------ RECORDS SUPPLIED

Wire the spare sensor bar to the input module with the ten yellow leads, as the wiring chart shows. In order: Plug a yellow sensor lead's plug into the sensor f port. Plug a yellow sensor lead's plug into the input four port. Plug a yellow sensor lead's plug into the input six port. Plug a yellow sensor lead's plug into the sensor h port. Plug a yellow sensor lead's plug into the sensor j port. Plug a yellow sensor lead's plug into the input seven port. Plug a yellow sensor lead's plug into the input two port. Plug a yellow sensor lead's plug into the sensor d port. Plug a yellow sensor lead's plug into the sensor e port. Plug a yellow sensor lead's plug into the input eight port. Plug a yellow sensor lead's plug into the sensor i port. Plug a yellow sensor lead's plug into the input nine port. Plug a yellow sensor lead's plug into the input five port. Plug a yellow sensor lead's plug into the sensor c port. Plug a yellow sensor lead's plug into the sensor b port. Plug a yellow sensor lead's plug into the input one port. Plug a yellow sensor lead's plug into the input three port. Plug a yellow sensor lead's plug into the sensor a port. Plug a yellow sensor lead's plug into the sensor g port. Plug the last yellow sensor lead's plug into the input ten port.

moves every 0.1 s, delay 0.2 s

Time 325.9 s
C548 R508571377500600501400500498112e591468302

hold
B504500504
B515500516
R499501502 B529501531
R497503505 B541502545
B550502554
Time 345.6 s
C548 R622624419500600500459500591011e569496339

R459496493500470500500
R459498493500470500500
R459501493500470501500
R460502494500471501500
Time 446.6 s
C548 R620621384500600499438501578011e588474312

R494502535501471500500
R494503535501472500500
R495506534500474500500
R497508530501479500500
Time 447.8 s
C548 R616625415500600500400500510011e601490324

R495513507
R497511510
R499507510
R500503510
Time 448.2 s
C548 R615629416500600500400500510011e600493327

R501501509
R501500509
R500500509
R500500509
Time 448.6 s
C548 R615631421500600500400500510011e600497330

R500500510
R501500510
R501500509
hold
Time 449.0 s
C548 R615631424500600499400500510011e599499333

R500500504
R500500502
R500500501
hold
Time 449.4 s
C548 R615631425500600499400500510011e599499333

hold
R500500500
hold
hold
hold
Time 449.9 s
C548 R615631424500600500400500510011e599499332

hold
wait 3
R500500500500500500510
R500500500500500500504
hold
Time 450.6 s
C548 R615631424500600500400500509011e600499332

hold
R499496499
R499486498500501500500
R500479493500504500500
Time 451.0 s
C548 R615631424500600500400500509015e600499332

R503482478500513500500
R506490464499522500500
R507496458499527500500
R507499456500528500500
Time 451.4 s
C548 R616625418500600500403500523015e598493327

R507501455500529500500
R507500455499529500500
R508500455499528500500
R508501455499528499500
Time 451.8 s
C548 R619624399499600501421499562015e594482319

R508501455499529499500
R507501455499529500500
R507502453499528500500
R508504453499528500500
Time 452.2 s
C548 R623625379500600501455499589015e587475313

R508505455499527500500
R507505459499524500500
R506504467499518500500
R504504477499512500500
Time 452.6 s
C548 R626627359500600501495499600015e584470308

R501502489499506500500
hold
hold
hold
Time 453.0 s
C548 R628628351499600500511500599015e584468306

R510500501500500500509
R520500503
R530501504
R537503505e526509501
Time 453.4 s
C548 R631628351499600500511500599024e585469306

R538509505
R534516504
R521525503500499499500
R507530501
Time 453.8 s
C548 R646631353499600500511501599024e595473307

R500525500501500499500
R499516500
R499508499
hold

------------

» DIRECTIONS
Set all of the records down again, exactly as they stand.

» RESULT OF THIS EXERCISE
Wire the spare sensor bar to the input module with the ten yellow leads, as the wiring chart shows. In order: Plug a yellow sensor lead's plug into the sensor f port. Plug a yellow sensor lead's plug into the input four port. Plug a yellow sensor lead's plug into the input six port. Plug a yellow sensor lead's plug into the sensor h port. Plug a yellow sensor lead's plug into the sensor j port. Plug a yellow sensor lead's plug into the input seven port. Plug a yellow sensor lead's plug into the input two port. Plug a yellow sensor lead's plug into the sensor d port. Plug a yellow sensor lead's plug into the sensor e port. Plug a yellow sensor lead's plug into the input eight port. Plug a yellow sensor lead's plug into the sensor i port. Plug a yellow sensor lead's plug into the input nine port. Plug a yellow sensor lead's plug into the input five port. Plug a yellow sensor lead's plug into the sensor c port. Plug a yellow sensor lead's plug into the sensor b port. Plug a yellow sensor lead's plug into the input one port. Plug a yellow sensor lead's plug into the input three port. Plug a yellow sensor lead's plug into the sensor a port. Plug a yellow sensor lead's plug into the sensor g port. Plug the last yellow sensor lead's plug into the input ten port.

moves every 0.1 s, delay 0.2 s

Time 325.9 s
C548 R508571377500600501400500498112e591468302

hold
B504500504
B515500516
R499501502 B529501531
R497503505 B541502545
B550502554
Time 345.6 s
C548 R622624419500600500459500591011e569496339

R459496493500470500500
R459498493500470500500
R459501493500470501500
R460502494500471501500
Time 446.6 s
C548 R620621384500600499438501578011e588474312

R494502535501471500500
R494503535501472500500
R495506534500474500500
R497508530501479500500
Time 447.8 s
C548 R616625415500600500400500510011e601490324

R495513507
R497511510
R499507510
R500503510
Time 448.2 s
C548 R615629416500600500400500510011e600493327

R501501509
R501500509
R500500509
R500500509
Time 448.6 s
C548 R615631421500600500400500510011e600497330

R500500510
R501500510
R501500509
hold
Time 449.0 s
C548 R615631424500600499400500510011e599499333

R500500504
R500500502
R500500501
hold
Time 449.4 s
C548 R615631425500600499400500510011e599499333

hold
R500500500
hold
hold
hold
Time 449.9 s
C548 R615631424500600500400500510011e599499332

hold
wait 3
R500500500500500500510
R500500500500500500504
hold
Time 450.6 s
C548 R615631424500600500400500509011e600499332

hold
R499496499
R499486498500501500500
R500479493500504500500
Time 451.0 s
C548 R615631424500600500400500509015e600499332

R503482478500513500500
R506490464499522500500
R507496458499527500500
R507499456500528500500
Time 451.4 s
C548 R616625418500600500403500523015e598493327

R507501455500529500500
R507500455499529500500
R508500455499528500500
R508501455499528499500
Time 451.8 s
C548 R619624399499600501421499562015e594482319

R508501455499529499500
R507501455499529500500
R507502453499528500500
R508504453499528500500
Time 452.2 s
C548 R623625379500600501455499589015e587475313

R508505455499527500500
R507505459499524500500
R506504467499518500500
R504504477499512500500
Time 452.6 s
C548 R626627359500600501495499600015e584470308

R501502489499506500500
hold
hold
hold
Time 453.0 s
C548 R628628351499600500511500599015e584468306

R510500501500500500509
R520500503
R530501504
R537503505e526509501
Time 453.4 s
C548 R631628351499600500511500599024e585469306

R538509505
R534516504
R521525503500499499500
R507530501
Time 453.8 s
C548 R646631353499600500511501599024e595473307

R500525500501500499500
R499516500
R499508499
hold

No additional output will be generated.